阿部はひとり静かに「ミッション」を続けていた。ピッチ上では、ベンチ入りメンバーがウォームアップを始めていた。その中に、柴戸の姿もあった。負傷の影響を感じさせない姿で走る。なんとか先発でいけそうだ。首脳陣はそう判断した。
スタッフが、それを阿部に伝えに来た。厳しかった表情が、柔和なものに変わる。
自分の役目は終わった。
手を振って、ロッカールームを出る。阿部はゆっくりと、ピッチがある階層から観客席のほうへと上がっていった。
“常軌を逸していた”柴戸が最後に放ったボレー
柴戸の働きはすさまじかった。工藤コーチはそれを「常軌を逸していた」と表現した。
誰よりも走る。相手からボールを刈り取り続ける。攻撃の起点になる。「ケガの影響を感じさせない」にとどまらない、神がかったプレーぶりだった。
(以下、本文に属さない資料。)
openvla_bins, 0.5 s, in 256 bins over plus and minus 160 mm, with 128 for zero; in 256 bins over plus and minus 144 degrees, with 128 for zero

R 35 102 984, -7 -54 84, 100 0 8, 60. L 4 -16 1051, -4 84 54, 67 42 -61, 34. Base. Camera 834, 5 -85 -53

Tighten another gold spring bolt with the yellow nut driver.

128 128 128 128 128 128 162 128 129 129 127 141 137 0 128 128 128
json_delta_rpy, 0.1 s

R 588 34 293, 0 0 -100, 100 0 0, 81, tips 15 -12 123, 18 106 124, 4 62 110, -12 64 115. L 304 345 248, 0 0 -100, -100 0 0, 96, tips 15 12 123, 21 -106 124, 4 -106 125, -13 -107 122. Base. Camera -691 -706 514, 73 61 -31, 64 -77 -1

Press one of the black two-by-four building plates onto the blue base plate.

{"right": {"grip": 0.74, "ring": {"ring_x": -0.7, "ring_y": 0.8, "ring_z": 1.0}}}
コロナ禍による入場制限が解け、隙間なくスタンドを赤く染めるサポーターも後押しした。声こそ出せないが、数万人の拍手は力強い。皆が鬼気迫るプレーを続ける柴戸への支持を表明する。勇気づける。
そして、同点で迎えた後半ロスタイム。
コーナーキックのこぼれ球を、柴戸は左足ダイレクトボレーで正確に撃ち抜いた。その軌道上にいた槙野智章が、強烈なシュートの角度を頭でわずかに変える。腰砕けになった相手GKは、反応すらできなかった。
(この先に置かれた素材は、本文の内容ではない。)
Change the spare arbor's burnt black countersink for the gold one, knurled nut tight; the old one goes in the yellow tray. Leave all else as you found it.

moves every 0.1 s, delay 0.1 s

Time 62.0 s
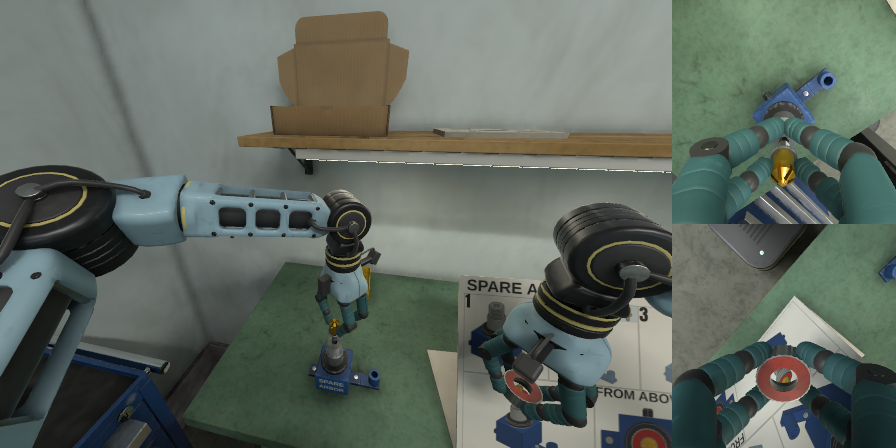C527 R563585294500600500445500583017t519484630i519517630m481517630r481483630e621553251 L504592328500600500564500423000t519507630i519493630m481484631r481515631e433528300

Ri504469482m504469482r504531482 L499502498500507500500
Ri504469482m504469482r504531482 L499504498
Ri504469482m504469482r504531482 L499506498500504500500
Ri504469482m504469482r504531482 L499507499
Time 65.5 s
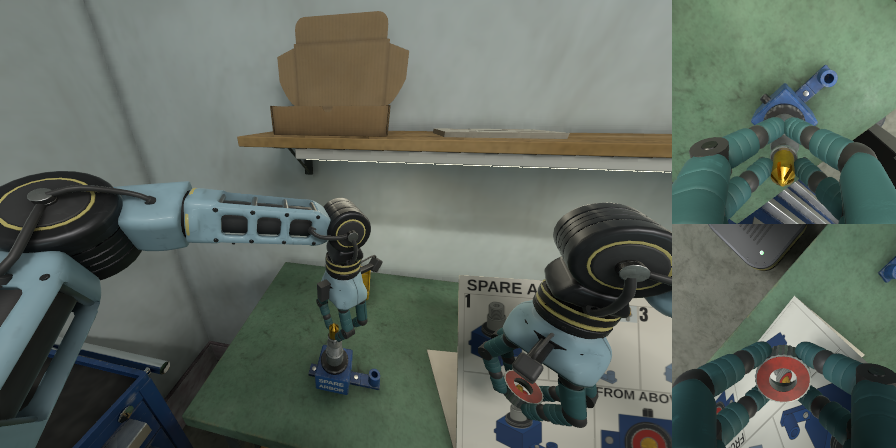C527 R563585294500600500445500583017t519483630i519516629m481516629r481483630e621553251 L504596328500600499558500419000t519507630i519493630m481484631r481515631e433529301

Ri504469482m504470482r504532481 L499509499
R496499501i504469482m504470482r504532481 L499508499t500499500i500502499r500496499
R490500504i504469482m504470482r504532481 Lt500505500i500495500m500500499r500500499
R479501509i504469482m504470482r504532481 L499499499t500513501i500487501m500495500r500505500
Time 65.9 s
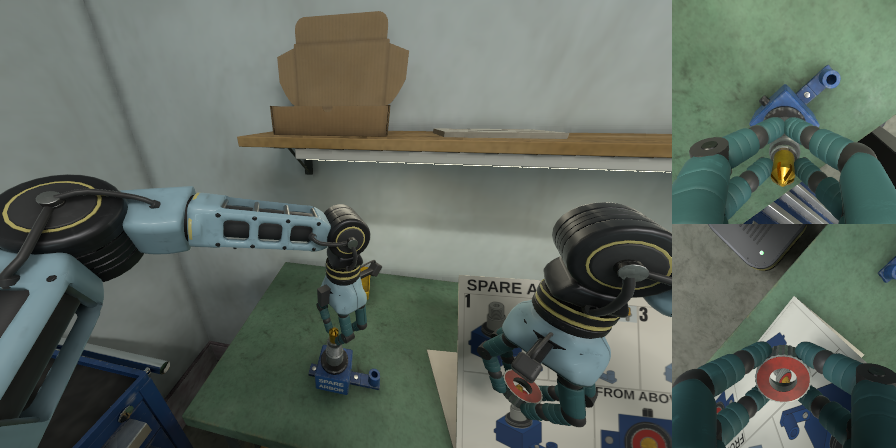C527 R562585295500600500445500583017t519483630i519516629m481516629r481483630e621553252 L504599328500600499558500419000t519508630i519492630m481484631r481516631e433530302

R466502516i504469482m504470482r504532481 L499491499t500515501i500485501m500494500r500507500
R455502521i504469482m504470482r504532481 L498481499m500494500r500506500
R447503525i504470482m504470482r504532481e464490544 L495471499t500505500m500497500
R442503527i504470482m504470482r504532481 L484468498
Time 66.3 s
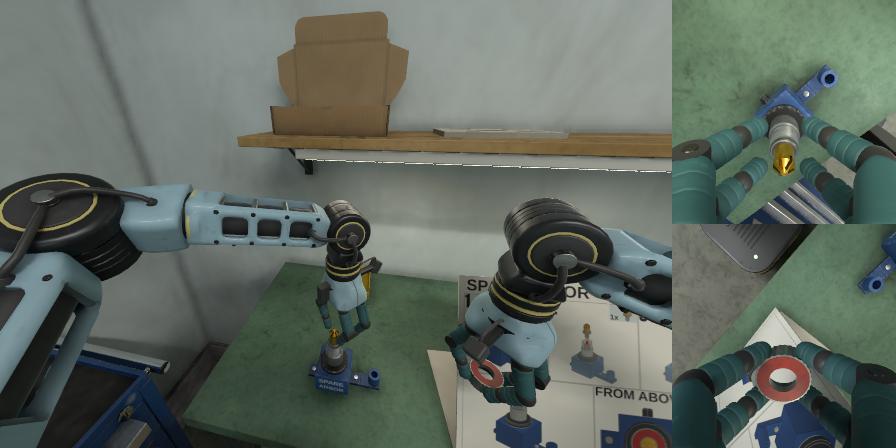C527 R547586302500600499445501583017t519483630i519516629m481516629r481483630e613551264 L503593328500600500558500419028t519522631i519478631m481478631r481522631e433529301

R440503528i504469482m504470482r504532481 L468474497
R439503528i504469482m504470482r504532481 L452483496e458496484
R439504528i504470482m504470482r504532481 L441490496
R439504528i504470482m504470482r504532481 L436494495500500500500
上半身裸になった槙野が走る先で、真っ赤なスタンドがうねっている。
そうだ。浦和はこうでなくては。
観客席の阿部は、選手とサポーターに向けて、力を込めて拳を掲げた。
2022年1月、浦和ユースの練習に参加して
2022年1月、さいたま市・与野八王子サッカーグラウンド。
阿部は凍てつく風が吹きつける人工芝のピッチに、静かに足を踏み入れた。そこは、浦和ユースの練習場だった。視線の先では、高校生世代の選手数人が自主トレをしている。
阿部はごく自然に、彼らの練習の輪に加わった。
ほどなくしてその額に、うっすらと汗がにじみ出す。
指導者としての第一歩は、浦和ユースのコーチとして踏み出すことになった。
くしくも時を同じくして、戦友である水上さんが、29年携わってきたトップチームから下部組織に異動になった。阿部の次男が浦和の下部組織に入団するタイミングにも重なった。さらに言えば、現役時代の背番号「22」を、あの柴戸が引き継いでくれることにもなった。
つくづく思う。
人生とは縁でできている。レスター移籍も、オシムさんとの再会も、すべてがいまにつながっている。
これからも、縁は続くことだろう。ストーリーも続く。冬空の下、ボールを蹴りながら、あらためて心に誓う。
サッカーを通して、街を一丸にし、熱狂へといざなう。
そんなミッションを、これからも続けていく。